It is more than 100 days since the first case of Covid-19 was reported in Kenya. The battle against the pandemic was vigorous in the beginning, but the vigour and the passion has been reducing as the days go by. According to a recent research by Info Track, a large number of people across the country are no longer in favour of the daily updates given by the Ministry of Health concerning the spread of Covid-19.
Many people claim the reports are alarming and discouraging. Yet another research by TIFA indicated that 76 per cent of Kenyans are ready to go for voluntary Covid-19 tests while 23 per cent fear the shocking results they might get hence would avoid the test.
Also, 9 per cent of the population fear being taken to quarantine while another 9 per cent fear the stigma that might result from testing positive.
Although 69 per cent would accept voluntary quarantine after testing positive, 74 per cent of the people confirmed that they would hide their results from their families.

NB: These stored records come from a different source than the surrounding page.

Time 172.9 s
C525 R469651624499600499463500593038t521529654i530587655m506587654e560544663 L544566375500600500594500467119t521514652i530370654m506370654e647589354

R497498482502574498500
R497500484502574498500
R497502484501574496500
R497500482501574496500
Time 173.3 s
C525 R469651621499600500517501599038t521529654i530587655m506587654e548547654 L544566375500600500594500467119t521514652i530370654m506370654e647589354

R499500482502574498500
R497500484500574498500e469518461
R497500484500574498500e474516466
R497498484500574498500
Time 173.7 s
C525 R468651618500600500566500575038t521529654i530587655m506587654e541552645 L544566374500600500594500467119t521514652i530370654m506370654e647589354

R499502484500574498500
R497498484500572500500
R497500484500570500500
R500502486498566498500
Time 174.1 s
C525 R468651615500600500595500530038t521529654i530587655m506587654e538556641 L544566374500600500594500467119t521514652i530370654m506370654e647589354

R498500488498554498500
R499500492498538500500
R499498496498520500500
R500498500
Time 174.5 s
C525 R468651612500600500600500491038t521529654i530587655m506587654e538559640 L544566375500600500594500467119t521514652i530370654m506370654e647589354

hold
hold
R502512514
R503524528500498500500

Researchers had warned that by the end of April this year, we would be having more than 5,000 positive Covid-19 cases.
But following the strict measures that were put in place across the country, the country is experiencing manageable numbers, though cases have been increasing. A wave of fear and tension is sweeping across the country, given that we are ill-prepared to face the pandemic.

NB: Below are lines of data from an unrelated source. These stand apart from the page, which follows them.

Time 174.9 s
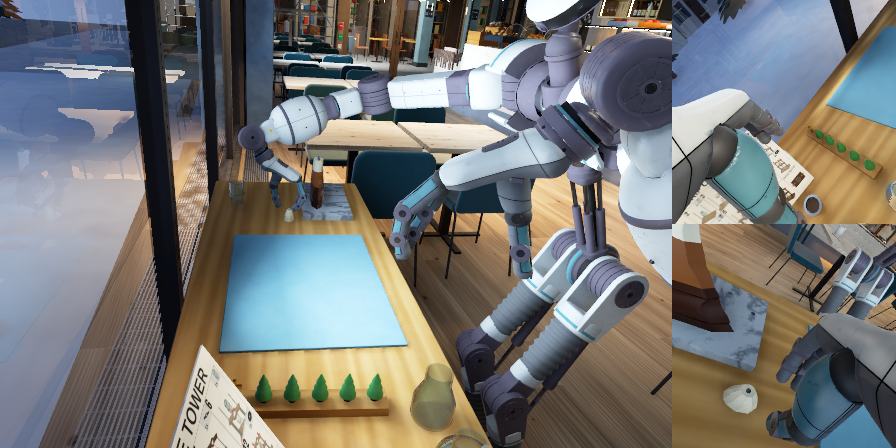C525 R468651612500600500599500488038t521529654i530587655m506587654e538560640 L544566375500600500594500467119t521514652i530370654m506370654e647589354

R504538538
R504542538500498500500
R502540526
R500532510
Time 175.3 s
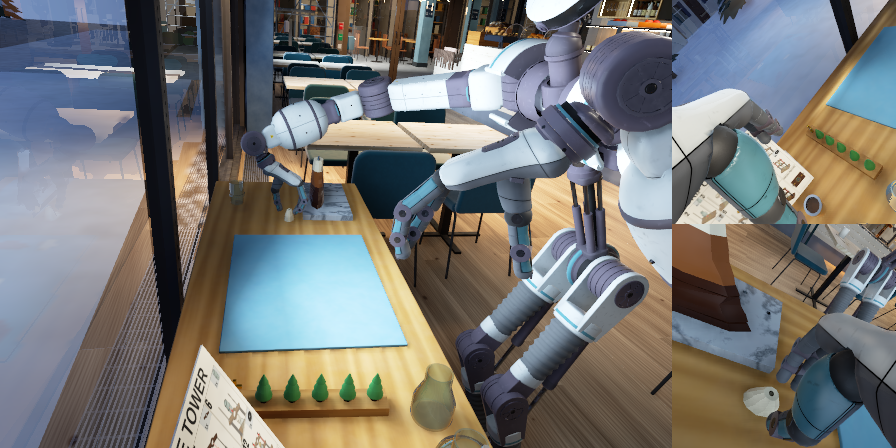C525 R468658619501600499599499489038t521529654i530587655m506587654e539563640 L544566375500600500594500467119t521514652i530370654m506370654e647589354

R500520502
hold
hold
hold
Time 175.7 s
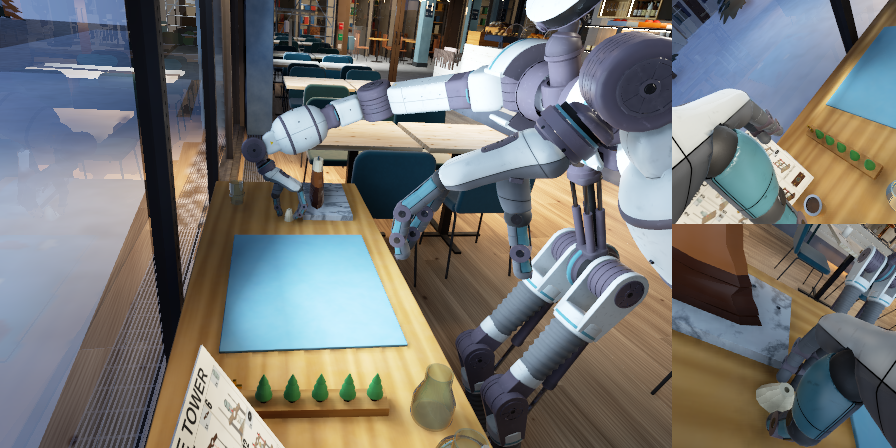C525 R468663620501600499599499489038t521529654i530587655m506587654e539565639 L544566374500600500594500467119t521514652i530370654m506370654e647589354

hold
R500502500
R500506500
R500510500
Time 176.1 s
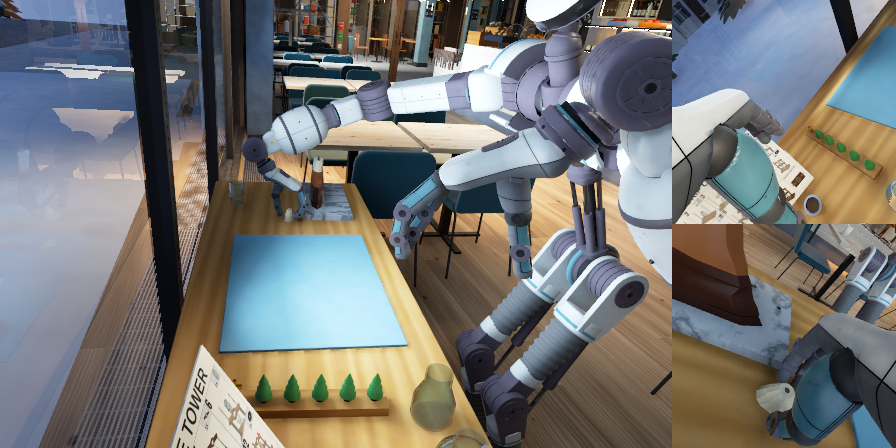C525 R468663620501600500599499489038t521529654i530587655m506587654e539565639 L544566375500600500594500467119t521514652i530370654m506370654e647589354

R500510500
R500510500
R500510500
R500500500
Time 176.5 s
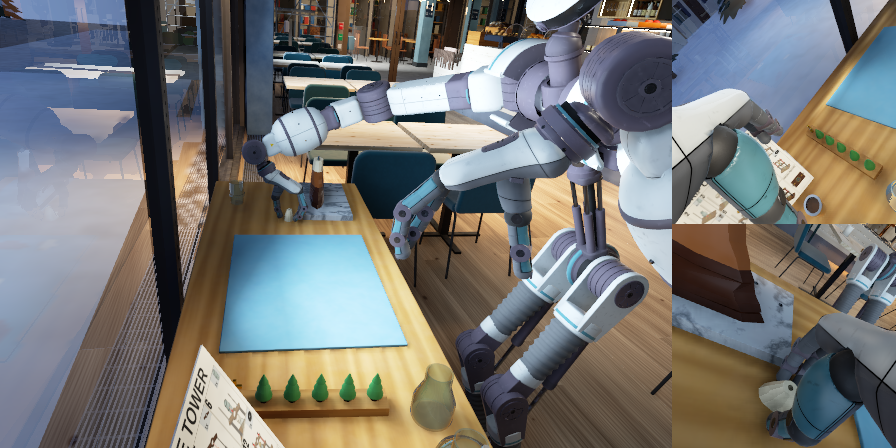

Now that we are heading towards the peak of the pandemic, there is reason to worry since most counties do not have enough facilities in hospitals. This means that we shall have to raise our vigilance and take personal initiative.

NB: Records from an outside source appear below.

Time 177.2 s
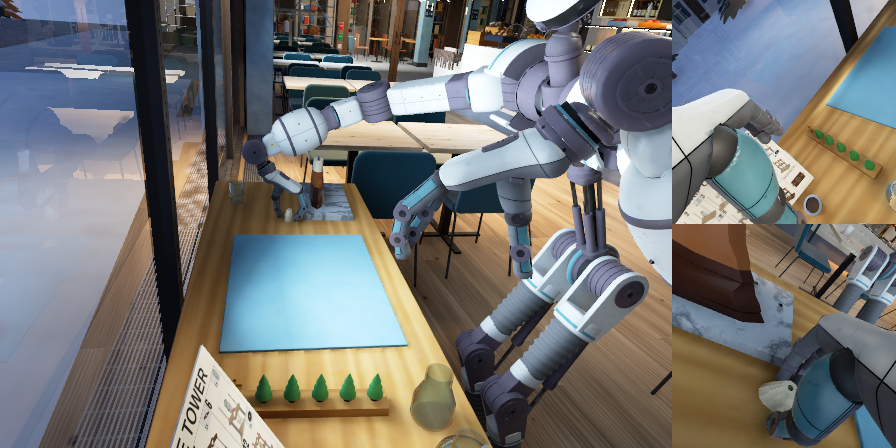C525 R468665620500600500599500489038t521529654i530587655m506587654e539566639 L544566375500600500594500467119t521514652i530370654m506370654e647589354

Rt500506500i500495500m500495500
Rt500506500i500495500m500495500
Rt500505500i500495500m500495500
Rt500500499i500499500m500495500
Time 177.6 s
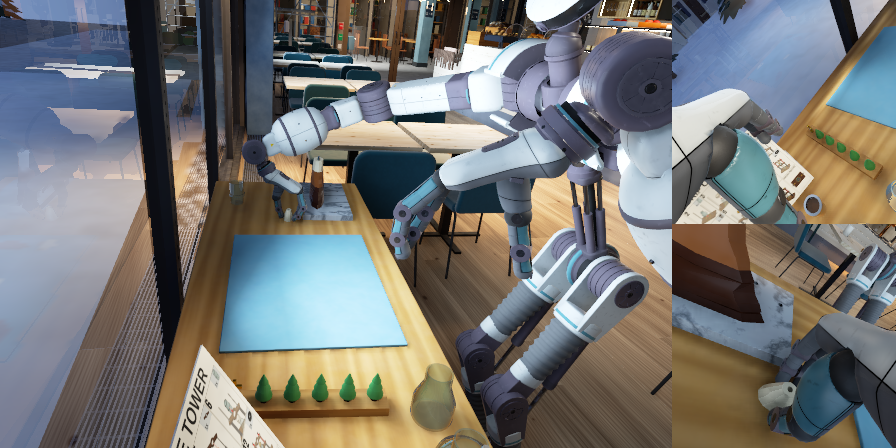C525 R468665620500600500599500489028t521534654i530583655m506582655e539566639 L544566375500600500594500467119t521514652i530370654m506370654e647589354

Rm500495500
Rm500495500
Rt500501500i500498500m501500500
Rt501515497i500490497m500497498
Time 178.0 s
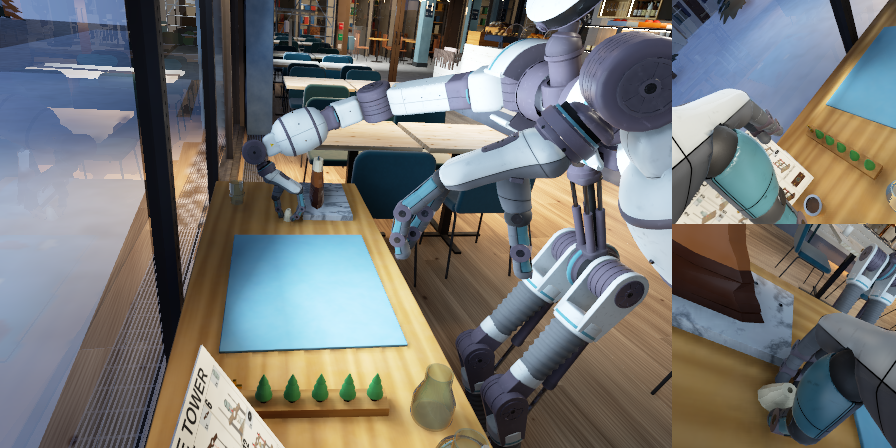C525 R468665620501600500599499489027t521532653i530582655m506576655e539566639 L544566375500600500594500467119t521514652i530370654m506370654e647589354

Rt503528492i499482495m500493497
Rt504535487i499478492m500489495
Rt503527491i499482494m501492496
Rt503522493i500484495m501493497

It has been confirmed that a large percentage of Covid-19 positive people across the country are asymptomatic. Mass testing of people has not been achieved, considering that there are still not enough testing kits.
We have to consider other issues arising alongside the pandemic when it comes to balancing between lives and livelihoods. Parents have to take their responsibilities seriously and handle the cases of teenage pregnancies, suicide and drug abuse among the youth. Parents have failed to impart life skills to their children.
It is true that we are all struggling due to the pandemic. But we ought to understand that we cannot undergo lockdown forever. At one point businesses, schools, churches and travel will have to resume. Before we return to normalcy, we have to stay healthy so as to win the battle against Covid-19.